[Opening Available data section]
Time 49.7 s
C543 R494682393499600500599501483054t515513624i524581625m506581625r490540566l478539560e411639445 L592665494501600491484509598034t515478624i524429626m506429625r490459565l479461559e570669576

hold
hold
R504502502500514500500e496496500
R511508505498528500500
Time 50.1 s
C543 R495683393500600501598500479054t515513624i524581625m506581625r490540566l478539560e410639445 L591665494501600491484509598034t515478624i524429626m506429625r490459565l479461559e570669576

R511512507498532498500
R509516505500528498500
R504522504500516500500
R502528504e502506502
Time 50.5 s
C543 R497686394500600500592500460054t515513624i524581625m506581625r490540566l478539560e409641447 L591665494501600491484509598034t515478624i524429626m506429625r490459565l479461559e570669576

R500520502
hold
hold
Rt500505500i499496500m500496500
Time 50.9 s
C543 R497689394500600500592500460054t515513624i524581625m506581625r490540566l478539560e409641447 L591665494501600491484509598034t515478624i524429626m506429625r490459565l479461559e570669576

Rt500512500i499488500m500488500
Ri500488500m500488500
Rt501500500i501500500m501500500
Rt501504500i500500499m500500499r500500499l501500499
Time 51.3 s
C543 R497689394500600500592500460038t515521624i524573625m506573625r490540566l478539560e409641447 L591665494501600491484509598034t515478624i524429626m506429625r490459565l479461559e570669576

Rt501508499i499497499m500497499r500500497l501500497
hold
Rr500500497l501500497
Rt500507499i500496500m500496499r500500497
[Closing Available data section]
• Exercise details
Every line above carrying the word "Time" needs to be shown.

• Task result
Time 49.7 s
Time 50.1 s
Time 50.5 s
Time 50.9 s
Time 51.3 s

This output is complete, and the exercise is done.